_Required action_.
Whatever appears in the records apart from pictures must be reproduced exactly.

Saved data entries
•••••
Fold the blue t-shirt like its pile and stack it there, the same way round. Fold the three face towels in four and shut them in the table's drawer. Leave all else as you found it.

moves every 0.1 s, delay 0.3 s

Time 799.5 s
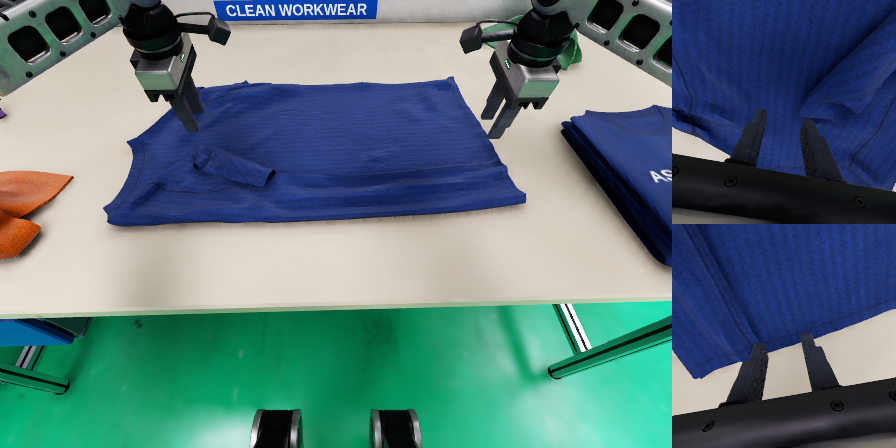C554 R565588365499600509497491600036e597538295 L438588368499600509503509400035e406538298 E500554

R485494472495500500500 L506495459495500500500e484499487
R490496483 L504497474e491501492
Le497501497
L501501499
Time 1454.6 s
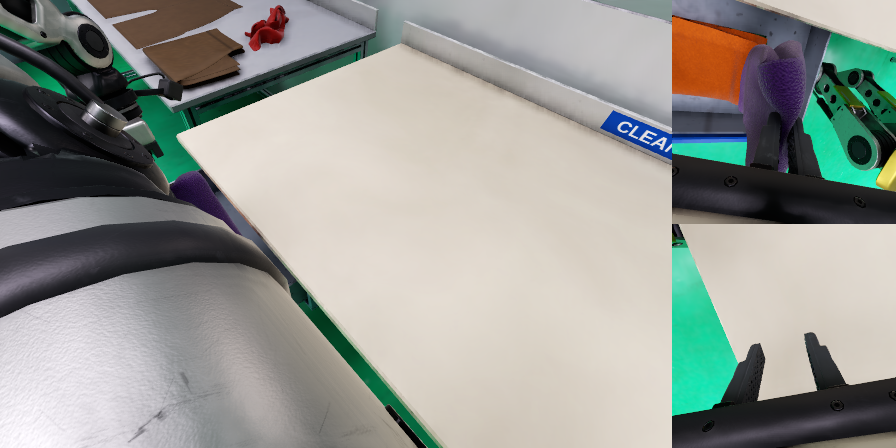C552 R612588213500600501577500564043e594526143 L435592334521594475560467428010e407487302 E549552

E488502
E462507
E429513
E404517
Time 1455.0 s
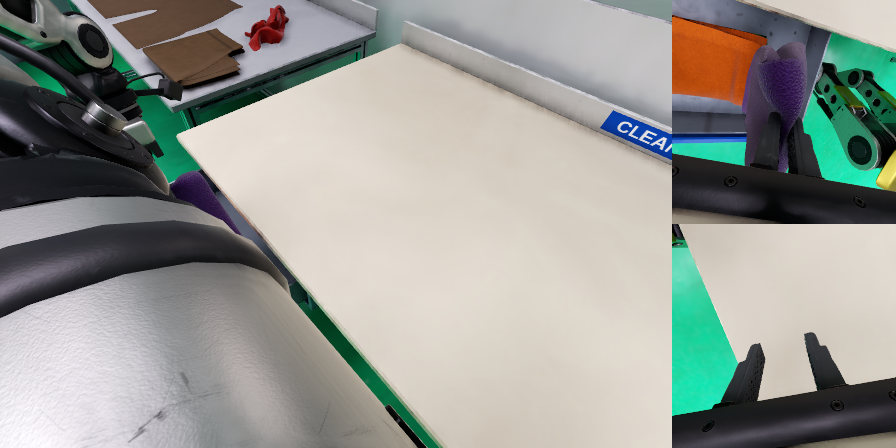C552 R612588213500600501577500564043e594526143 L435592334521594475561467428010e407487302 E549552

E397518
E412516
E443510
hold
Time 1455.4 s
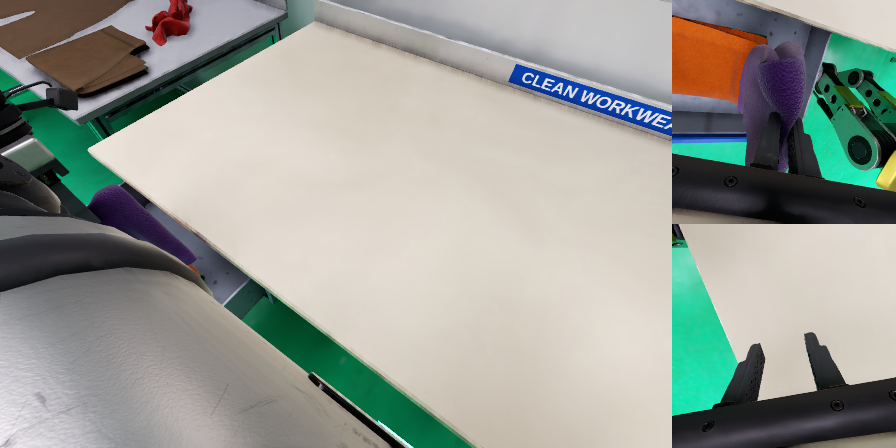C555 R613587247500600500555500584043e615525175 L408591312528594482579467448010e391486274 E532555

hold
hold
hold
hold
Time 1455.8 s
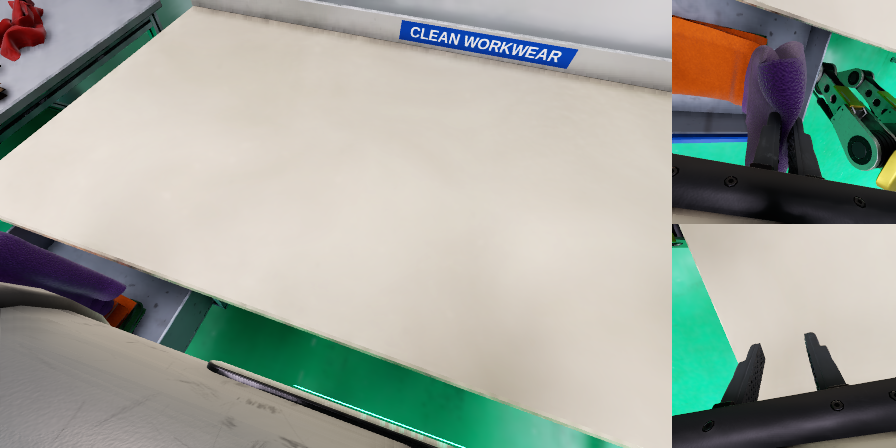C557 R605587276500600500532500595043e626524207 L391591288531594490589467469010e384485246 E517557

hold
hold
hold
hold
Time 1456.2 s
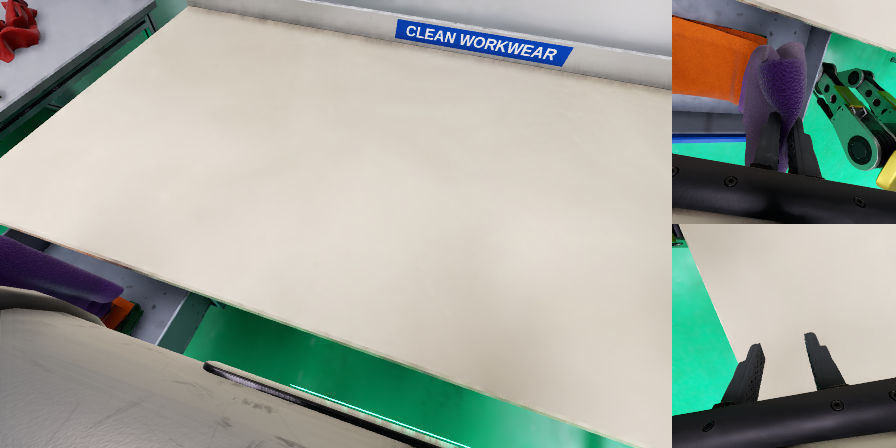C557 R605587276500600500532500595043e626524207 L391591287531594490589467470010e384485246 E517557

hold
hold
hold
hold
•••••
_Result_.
Fold the blue t-shirt like its pile and stack it there, the same way round. Fold the three face towels in four and shut them in the table's drawer. Leave all else as you found it.

moves every 0.1 s, delay 0.3 s

Time 799.5 s
C554 R565588365499600509497491600036e597538295 L438588368499600509503509400035e406538298 E500554

R485494472495500500500 L506495459495500500500e484499487
R490496483 L504497474e491501492
Le497501497
L501501499
Time 1454.6 s
C552 R612588213500600501577500564043e594526143 L435592334521594475560467428010e407487302 E549552

E488502
E462507
E429513
E404517
Time 1455.0 s
C552 R612588213500600501577500564043e594526143 L435592334521594475561467428010e407487302 E549552

E397518
E412516
E443510
hold
Time 1455.4 s
C555 R613587247500600500555500584043e615525175 L408591312528594482579467448010e391486274 E532555

hold
hold
hold
hold
Time 1455.8 s
C557 R605587276500600500532500595043e626524207 L391591288531594490589467469010e384485246 E517557

hold
hold
hold
hold
Time 1456.2 s
C557 R605587276500600500532500595043e626524207 L391591287531594490589467470010e384485246 E517557

hold
hold
hold
hold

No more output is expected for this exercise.